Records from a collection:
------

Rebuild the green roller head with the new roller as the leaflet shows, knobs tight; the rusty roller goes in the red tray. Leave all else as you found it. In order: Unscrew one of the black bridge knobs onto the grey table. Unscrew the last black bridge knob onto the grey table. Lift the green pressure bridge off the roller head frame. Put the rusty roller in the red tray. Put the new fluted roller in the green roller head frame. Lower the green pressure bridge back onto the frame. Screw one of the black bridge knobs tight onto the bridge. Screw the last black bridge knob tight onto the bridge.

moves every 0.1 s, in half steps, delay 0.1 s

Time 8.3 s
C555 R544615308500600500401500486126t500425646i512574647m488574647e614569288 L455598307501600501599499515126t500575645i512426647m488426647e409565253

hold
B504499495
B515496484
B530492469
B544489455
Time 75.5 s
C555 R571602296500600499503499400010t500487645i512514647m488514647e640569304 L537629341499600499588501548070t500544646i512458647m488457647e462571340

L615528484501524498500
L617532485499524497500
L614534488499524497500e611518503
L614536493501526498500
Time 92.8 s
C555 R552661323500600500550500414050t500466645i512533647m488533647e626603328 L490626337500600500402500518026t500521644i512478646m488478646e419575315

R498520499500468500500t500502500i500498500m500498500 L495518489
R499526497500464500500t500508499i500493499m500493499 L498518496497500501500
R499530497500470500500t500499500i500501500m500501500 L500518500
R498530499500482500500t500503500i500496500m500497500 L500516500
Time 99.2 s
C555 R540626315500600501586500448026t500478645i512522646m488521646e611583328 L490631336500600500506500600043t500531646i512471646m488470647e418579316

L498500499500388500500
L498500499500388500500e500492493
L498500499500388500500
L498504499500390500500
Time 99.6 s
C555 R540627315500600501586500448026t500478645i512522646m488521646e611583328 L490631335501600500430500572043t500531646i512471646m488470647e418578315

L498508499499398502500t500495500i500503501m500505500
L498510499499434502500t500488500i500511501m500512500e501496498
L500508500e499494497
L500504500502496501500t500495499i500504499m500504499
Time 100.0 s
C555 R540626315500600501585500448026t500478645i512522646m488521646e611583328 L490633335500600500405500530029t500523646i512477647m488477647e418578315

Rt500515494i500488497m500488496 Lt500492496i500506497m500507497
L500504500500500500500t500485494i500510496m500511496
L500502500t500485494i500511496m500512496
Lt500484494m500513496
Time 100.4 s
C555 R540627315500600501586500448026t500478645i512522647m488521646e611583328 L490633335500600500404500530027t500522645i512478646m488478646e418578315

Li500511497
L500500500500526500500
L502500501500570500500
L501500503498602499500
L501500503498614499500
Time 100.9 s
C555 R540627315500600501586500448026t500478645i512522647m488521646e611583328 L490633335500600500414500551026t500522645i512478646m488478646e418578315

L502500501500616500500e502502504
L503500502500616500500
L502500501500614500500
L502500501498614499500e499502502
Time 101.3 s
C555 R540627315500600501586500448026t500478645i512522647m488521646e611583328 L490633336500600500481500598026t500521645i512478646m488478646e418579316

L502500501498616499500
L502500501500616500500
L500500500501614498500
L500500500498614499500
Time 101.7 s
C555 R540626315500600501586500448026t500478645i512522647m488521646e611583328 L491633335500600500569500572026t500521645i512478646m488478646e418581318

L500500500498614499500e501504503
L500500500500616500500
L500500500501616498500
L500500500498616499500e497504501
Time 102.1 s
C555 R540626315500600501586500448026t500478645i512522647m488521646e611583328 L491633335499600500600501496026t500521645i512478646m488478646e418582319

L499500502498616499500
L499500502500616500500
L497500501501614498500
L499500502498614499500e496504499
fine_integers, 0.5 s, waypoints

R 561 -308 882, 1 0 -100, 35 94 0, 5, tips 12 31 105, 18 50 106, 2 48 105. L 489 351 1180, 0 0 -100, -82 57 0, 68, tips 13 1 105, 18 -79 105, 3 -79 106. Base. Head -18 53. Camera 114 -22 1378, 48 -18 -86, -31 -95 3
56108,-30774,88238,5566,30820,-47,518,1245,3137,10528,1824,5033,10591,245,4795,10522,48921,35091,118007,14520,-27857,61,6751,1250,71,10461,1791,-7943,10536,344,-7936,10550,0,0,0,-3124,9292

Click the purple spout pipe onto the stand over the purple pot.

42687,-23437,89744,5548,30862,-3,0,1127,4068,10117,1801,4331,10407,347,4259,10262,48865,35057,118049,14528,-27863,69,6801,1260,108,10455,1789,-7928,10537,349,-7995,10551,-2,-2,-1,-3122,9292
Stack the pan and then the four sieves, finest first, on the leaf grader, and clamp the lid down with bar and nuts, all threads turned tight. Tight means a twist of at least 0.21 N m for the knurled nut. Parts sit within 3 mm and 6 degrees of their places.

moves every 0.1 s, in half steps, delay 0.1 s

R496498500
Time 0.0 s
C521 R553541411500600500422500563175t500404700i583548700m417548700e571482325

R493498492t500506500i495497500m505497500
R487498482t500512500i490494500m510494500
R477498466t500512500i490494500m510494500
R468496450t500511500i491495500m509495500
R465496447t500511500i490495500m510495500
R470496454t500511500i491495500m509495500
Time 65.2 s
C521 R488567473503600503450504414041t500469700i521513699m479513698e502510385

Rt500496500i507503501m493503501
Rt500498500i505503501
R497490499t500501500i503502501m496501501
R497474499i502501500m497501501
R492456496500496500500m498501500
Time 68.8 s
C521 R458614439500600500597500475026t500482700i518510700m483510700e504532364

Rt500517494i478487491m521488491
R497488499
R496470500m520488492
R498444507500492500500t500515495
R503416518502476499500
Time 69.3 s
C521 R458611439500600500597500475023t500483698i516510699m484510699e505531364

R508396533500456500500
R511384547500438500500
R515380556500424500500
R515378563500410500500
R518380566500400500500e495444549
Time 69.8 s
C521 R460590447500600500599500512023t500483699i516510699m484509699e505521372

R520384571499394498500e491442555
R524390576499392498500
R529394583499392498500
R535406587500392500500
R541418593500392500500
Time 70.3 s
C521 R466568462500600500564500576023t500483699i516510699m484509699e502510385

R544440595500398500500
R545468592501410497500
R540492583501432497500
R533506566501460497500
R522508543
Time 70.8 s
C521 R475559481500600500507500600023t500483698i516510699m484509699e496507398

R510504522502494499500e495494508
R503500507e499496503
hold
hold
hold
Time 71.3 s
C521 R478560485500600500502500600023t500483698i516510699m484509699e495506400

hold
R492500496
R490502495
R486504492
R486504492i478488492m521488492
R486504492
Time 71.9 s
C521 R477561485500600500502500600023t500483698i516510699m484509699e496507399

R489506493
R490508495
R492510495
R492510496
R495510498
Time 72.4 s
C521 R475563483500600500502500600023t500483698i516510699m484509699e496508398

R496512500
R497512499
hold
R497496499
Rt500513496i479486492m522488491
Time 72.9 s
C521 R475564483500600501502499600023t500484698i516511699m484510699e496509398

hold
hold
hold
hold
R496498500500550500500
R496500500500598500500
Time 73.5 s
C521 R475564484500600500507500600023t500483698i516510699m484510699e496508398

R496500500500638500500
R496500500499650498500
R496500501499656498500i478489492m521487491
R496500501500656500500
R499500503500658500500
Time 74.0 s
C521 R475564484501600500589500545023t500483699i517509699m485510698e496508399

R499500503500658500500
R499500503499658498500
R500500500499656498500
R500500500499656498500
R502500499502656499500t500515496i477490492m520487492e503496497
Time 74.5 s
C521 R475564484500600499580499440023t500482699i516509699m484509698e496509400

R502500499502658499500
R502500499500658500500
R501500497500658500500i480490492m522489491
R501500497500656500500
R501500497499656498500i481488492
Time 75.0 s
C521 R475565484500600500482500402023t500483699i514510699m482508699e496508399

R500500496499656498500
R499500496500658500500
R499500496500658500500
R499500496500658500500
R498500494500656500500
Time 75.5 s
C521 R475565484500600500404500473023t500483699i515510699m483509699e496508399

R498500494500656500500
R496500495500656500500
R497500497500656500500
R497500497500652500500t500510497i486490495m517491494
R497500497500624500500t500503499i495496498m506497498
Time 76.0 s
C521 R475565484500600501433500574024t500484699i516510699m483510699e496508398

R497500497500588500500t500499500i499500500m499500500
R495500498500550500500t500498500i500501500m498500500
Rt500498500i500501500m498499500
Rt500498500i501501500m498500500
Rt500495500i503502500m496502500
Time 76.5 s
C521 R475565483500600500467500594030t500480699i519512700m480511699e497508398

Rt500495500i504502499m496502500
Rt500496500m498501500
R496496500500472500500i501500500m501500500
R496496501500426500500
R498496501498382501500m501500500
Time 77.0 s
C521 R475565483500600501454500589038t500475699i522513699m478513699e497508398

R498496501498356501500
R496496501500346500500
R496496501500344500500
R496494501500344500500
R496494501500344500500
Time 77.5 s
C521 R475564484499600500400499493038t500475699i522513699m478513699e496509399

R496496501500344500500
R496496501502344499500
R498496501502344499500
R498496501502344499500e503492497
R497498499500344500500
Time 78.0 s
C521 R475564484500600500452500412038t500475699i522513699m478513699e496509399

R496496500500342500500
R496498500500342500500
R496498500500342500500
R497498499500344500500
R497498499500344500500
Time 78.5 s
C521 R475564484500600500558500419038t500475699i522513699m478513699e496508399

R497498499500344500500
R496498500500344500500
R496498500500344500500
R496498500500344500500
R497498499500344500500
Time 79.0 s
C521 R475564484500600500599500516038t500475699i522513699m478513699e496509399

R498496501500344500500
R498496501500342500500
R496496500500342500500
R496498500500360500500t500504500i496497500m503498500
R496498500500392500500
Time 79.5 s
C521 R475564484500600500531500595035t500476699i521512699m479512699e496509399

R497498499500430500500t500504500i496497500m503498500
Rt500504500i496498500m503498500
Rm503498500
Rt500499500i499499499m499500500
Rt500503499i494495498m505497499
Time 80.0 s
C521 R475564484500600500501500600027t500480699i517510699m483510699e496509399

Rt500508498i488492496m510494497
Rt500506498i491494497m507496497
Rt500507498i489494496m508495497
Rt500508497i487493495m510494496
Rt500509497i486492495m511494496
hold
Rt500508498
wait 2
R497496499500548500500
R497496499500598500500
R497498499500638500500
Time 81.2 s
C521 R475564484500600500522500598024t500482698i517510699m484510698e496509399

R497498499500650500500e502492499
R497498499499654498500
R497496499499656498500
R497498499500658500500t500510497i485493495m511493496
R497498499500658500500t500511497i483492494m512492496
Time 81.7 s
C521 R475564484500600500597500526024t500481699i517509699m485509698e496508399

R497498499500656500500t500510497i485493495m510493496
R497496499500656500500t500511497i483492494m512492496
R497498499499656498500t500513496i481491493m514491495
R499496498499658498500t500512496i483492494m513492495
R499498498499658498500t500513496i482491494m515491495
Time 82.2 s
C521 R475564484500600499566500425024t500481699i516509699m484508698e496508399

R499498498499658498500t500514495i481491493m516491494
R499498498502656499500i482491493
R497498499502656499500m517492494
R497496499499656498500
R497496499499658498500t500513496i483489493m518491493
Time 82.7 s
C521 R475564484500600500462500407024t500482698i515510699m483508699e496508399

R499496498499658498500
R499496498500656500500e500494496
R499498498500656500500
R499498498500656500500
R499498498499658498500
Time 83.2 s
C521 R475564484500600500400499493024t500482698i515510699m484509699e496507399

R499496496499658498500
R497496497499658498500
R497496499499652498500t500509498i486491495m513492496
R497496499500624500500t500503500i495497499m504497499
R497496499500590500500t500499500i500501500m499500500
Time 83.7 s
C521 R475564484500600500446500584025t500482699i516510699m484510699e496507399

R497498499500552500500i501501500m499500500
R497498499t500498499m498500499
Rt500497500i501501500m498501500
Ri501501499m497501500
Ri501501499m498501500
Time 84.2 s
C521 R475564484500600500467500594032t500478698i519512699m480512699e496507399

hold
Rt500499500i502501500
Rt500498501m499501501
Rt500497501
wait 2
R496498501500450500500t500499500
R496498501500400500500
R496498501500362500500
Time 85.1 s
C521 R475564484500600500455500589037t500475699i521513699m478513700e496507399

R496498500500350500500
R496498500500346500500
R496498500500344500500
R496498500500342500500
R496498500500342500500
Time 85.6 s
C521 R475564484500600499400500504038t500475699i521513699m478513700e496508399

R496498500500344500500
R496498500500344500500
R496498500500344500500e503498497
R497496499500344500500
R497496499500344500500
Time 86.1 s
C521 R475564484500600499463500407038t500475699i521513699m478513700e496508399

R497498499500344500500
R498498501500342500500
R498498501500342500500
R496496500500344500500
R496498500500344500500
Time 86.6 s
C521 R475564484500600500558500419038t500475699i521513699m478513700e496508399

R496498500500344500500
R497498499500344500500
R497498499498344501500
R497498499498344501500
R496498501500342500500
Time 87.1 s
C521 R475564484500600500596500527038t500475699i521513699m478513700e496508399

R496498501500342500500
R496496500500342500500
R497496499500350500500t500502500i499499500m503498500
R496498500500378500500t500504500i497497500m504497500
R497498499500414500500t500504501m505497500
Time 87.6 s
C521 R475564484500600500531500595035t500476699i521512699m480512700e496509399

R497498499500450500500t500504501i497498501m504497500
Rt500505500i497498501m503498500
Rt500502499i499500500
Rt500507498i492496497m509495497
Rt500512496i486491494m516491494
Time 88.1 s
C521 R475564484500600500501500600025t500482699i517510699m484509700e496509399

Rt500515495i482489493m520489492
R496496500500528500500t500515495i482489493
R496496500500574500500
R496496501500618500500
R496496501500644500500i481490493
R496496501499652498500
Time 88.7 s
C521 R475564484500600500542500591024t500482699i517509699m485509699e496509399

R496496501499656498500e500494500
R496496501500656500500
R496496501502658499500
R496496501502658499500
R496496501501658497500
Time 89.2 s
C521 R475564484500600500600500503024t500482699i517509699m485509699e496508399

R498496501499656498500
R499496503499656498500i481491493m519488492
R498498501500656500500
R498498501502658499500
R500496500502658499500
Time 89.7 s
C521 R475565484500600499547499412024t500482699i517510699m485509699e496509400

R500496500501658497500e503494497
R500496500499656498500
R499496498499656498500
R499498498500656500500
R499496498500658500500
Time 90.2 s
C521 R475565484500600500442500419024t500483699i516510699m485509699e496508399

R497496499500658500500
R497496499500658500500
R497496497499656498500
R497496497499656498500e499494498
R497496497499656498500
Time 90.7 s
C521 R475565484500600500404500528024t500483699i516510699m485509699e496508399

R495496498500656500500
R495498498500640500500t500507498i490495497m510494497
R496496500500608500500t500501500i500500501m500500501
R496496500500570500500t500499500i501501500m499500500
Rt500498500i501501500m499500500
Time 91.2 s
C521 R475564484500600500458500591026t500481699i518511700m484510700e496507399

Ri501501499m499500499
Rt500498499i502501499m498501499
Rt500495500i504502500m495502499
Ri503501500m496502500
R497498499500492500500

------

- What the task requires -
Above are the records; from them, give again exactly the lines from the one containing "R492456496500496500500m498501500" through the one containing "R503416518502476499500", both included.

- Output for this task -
R492456496500496500500m498501500
Time 68.8 s
C521 R458614439500600500597500475026t500482700i518510700m483510700e504532364

Rt500517494i478487491m521488491
R497488499
R496470500m520488492
R498444507500492500500t500515495
R503416518502476499500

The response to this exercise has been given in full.